Emerging Technology 2014 Q1

When we're not building applications in Ruby on Rails, or helping large companies improve their technology processes and tooling, we're busy evaluating new ways of solving problems. We're not big enough to evaluate everything - so we focus on those which help companies grow online; those which improve processes for web-companies; and their underlying languages. This is my view of technologies, which you should consider.

Techniques

Although most technology companies have cracked automated deployment, a lot of larger, older companies still miss this technique. Simply put - there shouldn't be a delay between the creation of code and realising the value of that code. Two techniques I think are worth exploring are blue-green deployment and immutable infrastructure.

Blue-Green Deployment is a technique where the production servers are mirrored. The blue being the live environment and the green the new. When the green environment is ready and tested, a simple router or networking change switches them over. A roll-back is as simple as switching back. In the cloud this could be simply implemented with an elastic IP or a load balancer. In Amazon Web Services, their Elastic Beanstalk can be configured to do this. The key in any deployment configuration is having a simple switch to move from blue to green, and back again if required.
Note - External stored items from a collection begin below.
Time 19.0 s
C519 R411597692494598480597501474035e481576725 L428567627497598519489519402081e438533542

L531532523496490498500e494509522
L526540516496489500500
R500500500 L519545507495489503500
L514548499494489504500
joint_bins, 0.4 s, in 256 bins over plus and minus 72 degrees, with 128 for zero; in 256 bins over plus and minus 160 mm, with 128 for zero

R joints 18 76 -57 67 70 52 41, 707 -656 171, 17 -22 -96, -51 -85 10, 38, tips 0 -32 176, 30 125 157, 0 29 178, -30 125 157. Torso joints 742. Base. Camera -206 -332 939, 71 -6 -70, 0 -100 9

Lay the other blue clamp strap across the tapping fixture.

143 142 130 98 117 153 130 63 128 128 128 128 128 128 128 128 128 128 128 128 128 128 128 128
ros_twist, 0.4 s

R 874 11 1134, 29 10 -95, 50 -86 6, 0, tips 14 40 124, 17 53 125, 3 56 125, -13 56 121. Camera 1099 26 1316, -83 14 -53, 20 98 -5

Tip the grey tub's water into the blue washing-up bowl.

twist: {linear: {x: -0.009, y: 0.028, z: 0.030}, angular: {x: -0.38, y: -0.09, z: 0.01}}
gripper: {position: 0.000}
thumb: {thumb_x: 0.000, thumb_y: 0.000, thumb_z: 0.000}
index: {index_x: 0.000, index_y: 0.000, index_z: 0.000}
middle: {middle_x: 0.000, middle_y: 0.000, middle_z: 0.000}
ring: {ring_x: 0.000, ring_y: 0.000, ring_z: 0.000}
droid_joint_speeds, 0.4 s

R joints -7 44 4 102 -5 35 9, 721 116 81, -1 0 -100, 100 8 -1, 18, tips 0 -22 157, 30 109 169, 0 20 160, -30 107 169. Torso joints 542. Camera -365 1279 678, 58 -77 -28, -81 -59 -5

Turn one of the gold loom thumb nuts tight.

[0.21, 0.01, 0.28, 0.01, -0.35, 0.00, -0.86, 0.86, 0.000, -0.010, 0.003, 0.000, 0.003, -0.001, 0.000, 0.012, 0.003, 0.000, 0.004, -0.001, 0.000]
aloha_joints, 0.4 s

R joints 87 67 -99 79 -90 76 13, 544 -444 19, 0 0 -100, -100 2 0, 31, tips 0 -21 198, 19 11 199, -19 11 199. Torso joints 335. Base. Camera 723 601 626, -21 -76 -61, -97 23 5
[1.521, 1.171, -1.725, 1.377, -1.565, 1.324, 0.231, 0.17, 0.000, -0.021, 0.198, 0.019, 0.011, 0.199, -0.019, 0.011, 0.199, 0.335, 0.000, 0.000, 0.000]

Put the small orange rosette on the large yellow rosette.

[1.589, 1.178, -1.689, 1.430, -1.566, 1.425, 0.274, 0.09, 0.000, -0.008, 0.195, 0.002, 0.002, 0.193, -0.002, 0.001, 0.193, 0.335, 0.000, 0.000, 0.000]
Immutable infrastructure is another deployment technique where, once live, a server cannot be changed. Chad Fowler goes as far to say throw away the SSH keys! This aims to remove the problem of knowing the state of the server. Contrast this with some environments we've worked. After a period of time there could be parts where no-one quite remembers what they do; or after upgrade after upgrade, patch after patch there are parts which aren't necessary. By creating an immutable server, through automation, you know the state of that server will be the same as when it was created. Need a upgrade to the application? Build a completely new server and throw away the old one.

A common adage goes: what gets measured, improves. A recent infrastructure technique is to focus on Mean time to recovery, in place of measuring mean time before failure, or side-measurements like test coverage. The thinking is an interesting one. The idea is to focus on designing systems in a way that is conducive to recovery and hence to build in resilience, over traditional techniques like extensive testing. This isn't as crazy as it sounds - cloud hosting (especially in its early days) can have downtime. Older companies traditionally have deployment windows of days - with frequent downtime, a focus on recovery is an enabler to faster production builds. Netflix has taken this a step further with its Chaos Monkey, a service which randomly knocks out production services forcing developers to build easily recoverable infrastructure.

Platforms

Elasticsearch isn't really an emerging technology. I first encountered it at notonthehighstreet.com as a solution to our ageing search daemon. It provides out-of-the-box, advanced & fuzzy querying of datasets, and the ability to provide real-time search. Elasticsearch comes with a much nicer API than Apache Solr, sitting firmly in the modern camp of developer productivity first. Paired with tooling like Kibana which allows for data visualisation, or Logstash which is a tool for parsing and indexing logs we predict Elasticsearch becoming a very core component to a mature infrastructure.

Riak is showing promise as an alternative key/value store, with binary storage and interesting primary query types like MapReduce. Its design principle is one around fault tolerance, without the bloat and complexity of a solution like Dynamo. It works in a masterless way - with consistent hashing and replicas; and handoff and rebalancing to heal the cluster when nodes go offline. Riak should be on all developers radars if you have data spanning multiple machines and availability is required over consistency.

Libraries and Languages

We spend our time in data, and new ways to visualise or represent data are critical to effective communication. D3.js is a javascript framework I've been watching for some time. It was borne out of tools used to visualise data for the web. Historically these were in languages like Java. D3.js's initial novelty comes its use of JavaScript - a language specifically designed to manipulate information in the browser - which also explains its high adoption. It uses elements within a HTML page and outputs SVG - a much more dynamic and natural way than most data visualisation - which is represented as a jpeg image.